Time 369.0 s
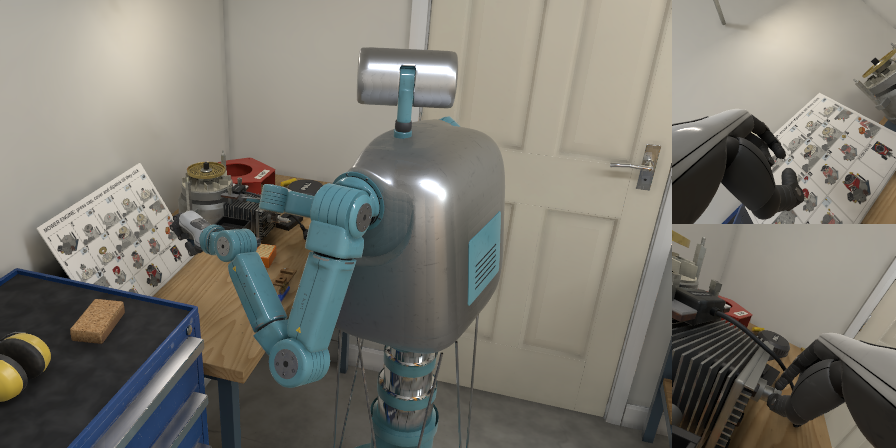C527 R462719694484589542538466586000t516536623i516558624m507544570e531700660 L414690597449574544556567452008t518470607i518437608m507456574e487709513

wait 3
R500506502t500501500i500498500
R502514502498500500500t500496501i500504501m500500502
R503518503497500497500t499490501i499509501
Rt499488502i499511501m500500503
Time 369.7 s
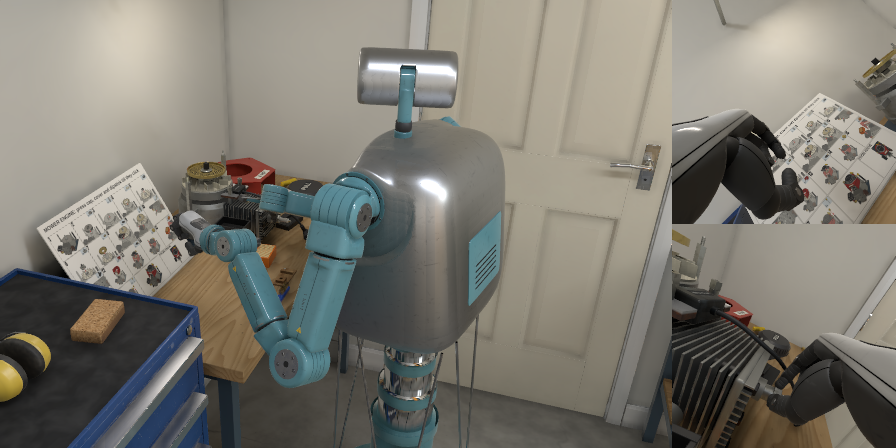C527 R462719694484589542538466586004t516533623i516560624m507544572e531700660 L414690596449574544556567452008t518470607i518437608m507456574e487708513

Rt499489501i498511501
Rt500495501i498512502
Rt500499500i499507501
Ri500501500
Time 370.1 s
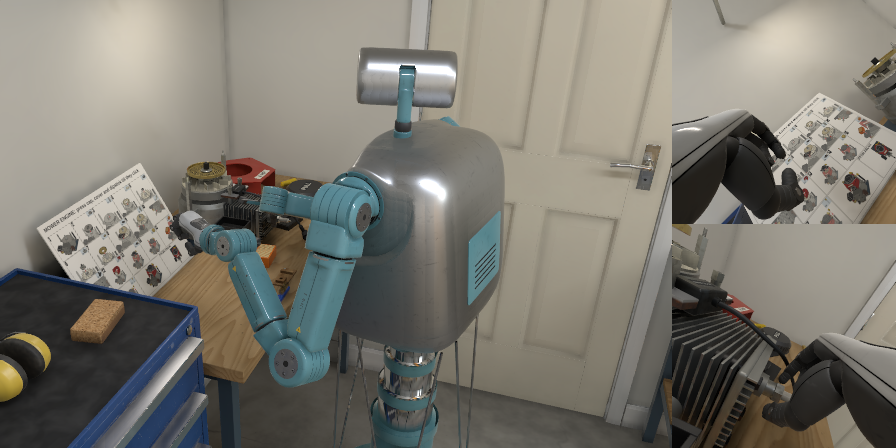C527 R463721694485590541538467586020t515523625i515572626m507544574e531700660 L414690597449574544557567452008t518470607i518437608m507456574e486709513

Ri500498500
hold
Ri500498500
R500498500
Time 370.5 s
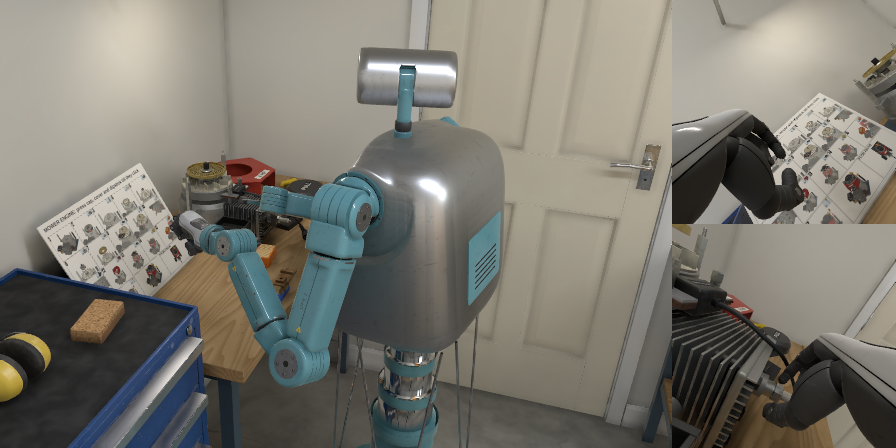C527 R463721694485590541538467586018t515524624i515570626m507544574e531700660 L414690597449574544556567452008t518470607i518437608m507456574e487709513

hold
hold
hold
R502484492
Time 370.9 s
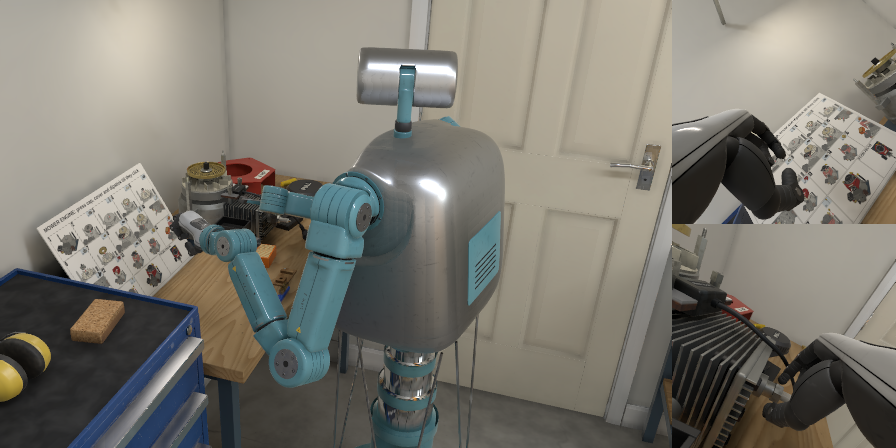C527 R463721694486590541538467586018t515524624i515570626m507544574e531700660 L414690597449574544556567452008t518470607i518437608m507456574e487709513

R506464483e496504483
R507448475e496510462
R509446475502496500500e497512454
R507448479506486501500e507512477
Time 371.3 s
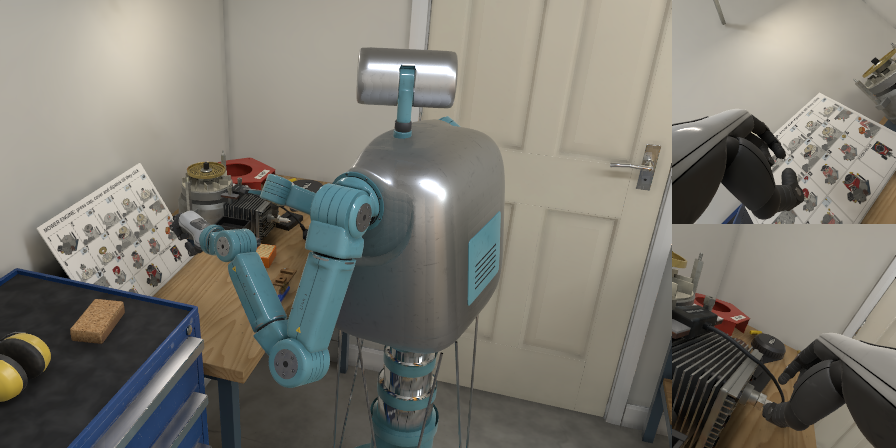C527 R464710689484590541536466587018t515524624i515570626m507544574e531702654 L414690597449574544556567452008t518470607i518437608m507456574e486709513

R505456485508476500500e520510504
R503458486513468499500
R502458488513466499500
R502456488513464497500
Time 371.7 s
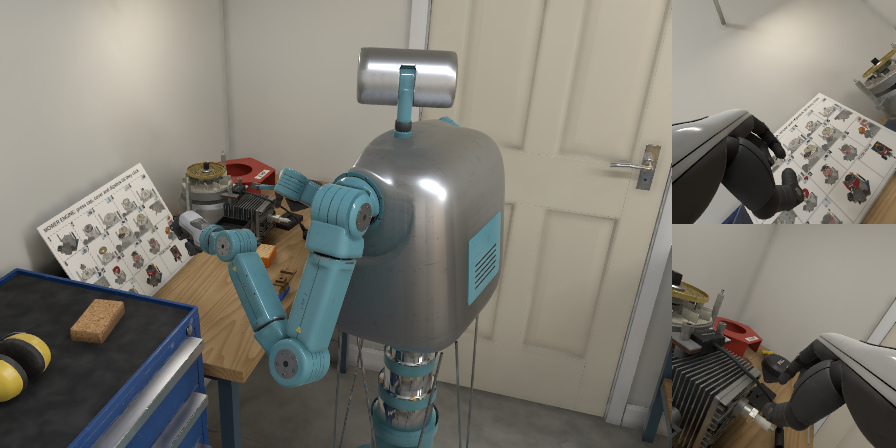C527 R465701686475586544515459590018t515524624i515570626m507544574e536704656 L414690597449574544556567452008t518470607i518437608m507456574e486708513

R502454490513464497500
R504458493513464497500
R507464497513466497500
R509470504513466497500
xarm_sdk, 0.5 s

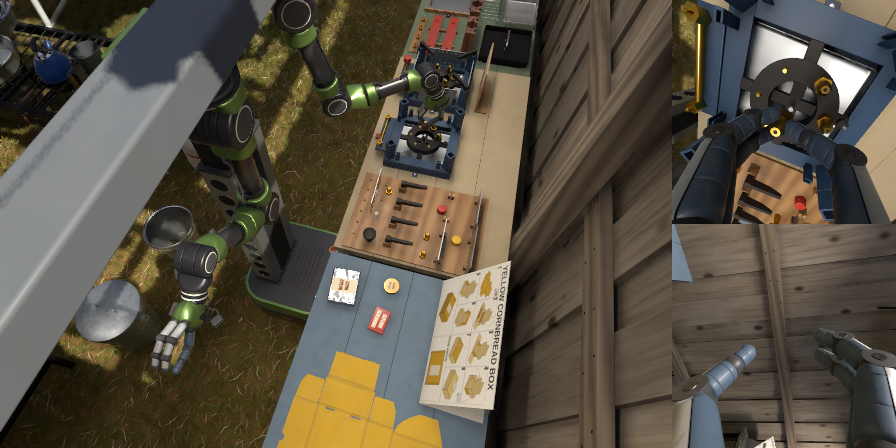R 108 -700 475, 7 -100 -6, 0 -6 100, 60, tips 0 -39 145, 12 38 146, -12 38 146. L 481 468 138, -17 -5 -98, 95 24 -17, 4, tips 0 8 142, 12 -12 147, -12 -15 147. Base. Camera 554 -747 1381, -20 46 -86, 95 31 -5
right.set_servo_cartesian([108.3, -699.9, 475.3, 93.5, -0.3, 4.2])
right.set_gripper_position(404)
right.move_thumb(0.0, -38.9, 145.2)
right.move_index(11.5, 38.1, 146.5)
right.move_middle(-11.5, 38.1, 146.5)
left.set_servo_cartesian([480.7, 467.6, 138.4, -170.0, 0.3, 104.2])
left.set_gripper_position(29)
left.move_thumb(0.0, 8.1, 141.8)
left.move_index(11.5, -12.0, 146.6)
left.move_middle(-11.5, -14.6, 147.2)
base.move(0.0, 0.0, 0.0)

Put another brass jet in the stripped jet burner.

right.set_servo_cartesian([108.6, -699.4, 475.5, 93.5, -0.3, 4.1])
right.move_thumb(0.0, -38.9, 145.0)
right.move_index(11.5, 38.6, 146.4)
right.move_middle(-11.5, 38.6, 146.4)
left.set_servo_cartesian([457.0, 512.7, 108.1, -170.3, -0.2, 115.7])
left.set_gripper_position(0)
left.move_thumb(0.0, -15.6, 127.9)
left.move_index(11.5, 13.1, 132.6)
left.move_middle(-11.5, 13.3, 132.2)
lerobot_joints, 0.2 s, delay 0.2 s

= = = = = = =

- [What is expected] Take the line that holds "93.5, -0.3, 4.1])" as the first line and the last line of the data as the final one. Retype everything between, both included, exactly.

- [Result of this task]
right.set_servo_cartesian([108.6, -699.4, 475.5, 93.5, -0.3, 4.1])
right.move_thumb(0.0, -38.9, 145.0)
right.move_index(11.5, 38.6, 146.4)
right.move_middle(-11.5, 38.6, 146.4)
left.set_servo_cartesian([457.0, 512.7, 108.1, -170.3, -0.2, 115.7])
left.set_gripper_position(0)
left.move_thumb(0.0, -15.6, 127.9)
left.move_index(11.5, 13.1, 132.6)
left.move_middle(-11.5, 13.3, 132.2)
lerobot_joints, 0.2 s, delay 0.2 s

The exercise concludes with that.